18 August 2017
This extreme-ultraviolet image of the solar surface and chromosphere was acquired by NASA’s Solar Dynamics Observatory; it shows a number of sunspots and solar prominences. The solar eclipse that will occur over the USA on 21 August 2017 must be viewed through special filters or protective glasses.
On 21 August 2017 there will be a total solar eclipse in the USA. For the first time in almost 100 years, the conical shadow of the Moon will race from the west to the east coast across 14 states, from Salem (Oregon) to Charleston (South Carolina). The eclipse will turn day into night for a maximum of two minutes and 40 seconds along a 100-kilometre-wide strip.
CC BY-SA 3.0.
NASA animation – the umbra and penumbra shadows passing across Earth’s surface
This NASA animation shows how the two concentric shadow cones (umbra and penumbra) will move across Earth’s surface during the solar eclipse on 21 August 2017.

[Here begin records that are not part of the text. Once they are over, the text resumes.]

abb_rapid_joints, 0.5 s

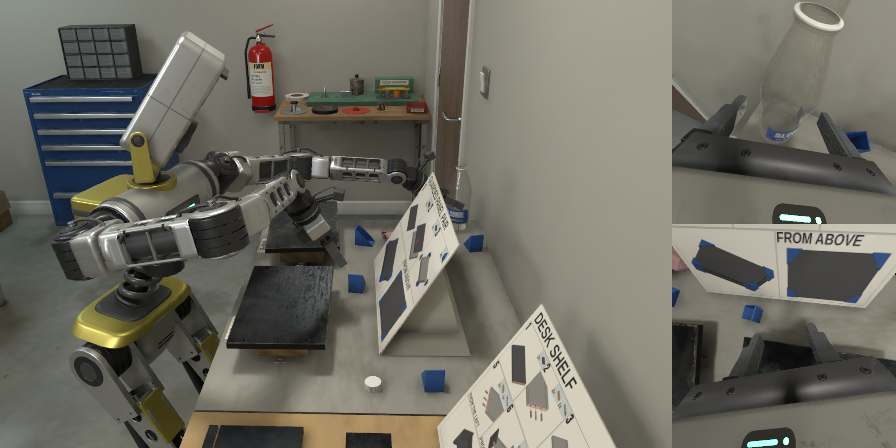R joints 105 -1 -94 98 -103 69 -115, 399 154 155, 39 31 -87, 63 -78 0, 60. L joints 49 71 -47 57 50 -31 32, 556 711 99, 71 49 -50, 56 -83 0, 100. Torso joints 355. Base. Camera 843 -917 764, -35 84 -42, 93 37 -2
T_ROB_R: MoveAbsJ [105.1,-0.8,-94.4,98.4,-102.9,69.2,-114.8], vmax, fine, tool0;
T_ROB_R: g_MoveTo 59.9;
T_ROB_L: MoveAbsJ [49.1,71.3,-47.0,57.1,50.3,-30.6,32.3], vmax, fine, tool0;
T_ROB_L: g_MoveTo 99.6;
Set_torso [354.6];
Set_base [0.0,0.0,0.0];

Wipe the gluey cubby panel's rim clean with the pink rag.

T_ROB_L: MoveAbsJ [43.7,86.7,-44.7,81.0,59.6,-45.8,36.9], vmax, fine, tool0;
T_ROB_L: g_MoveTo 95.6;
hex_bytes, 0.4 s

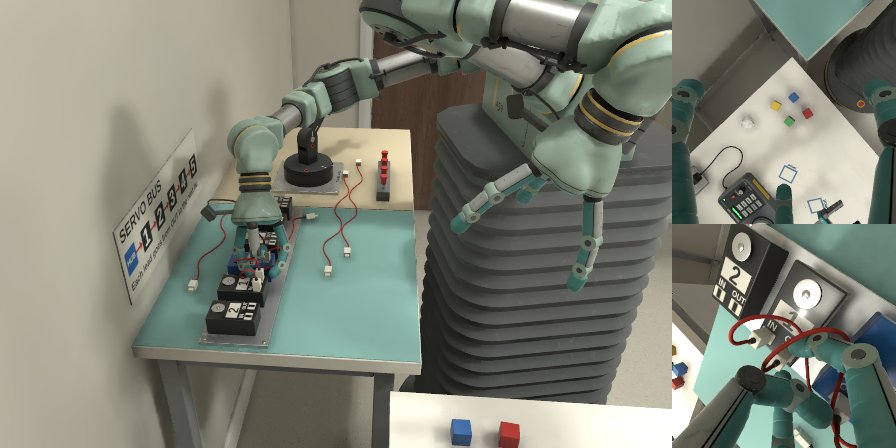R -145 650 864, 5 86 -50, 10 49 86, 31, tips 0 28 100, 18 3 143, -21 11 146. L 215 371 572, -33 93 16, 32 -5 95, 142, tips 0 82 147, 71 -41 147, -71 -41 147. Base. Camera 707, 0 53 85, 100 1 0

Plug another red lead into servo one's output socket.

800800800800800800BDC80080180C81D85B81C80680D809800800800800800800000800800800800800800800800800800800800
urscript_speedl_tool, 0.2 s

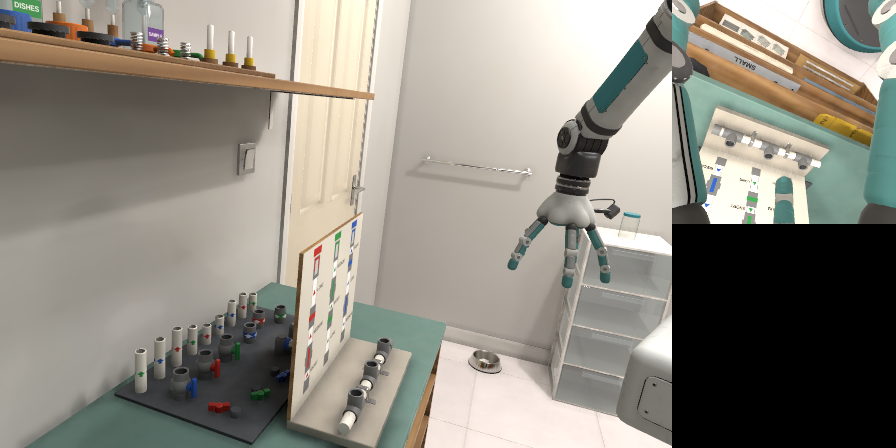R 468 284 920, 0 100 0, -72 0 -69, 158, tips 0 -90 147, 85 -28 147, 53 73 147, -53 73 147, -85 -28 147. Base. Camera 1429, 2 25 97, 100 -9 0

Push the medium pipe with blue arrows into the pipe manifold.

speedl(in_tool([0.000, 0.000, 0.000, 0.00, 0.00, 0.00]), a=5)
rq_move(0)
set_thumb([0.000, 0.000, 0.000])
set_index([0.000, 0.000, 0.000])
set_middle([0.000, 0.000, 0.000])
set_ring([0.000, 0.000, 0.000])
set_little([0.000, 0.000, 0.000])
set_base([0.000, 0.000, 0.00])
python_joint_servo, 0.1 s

NASA's Scientific Visualization Studio.
From west to east – the total solar eclipse begins on the morning of 21 August 2017 in Oregon on the Pacific coast and then continues up to the late afternoon in South Carolina on the Atlantic coast of the USA. The maximum duration of totality, two minutes and 40 seconds, is reached in Hopkinsville, Kentucky.
A magical moment – during a total solar eclipse, the corona – the hot plasma surrounding the Sun – is visible for a brief period when the Moon completely obscures the solar disc. This image from the European Southern Observatory (ESO) dates from the last total solar eclipse in Germany, which was on 11 August 1999.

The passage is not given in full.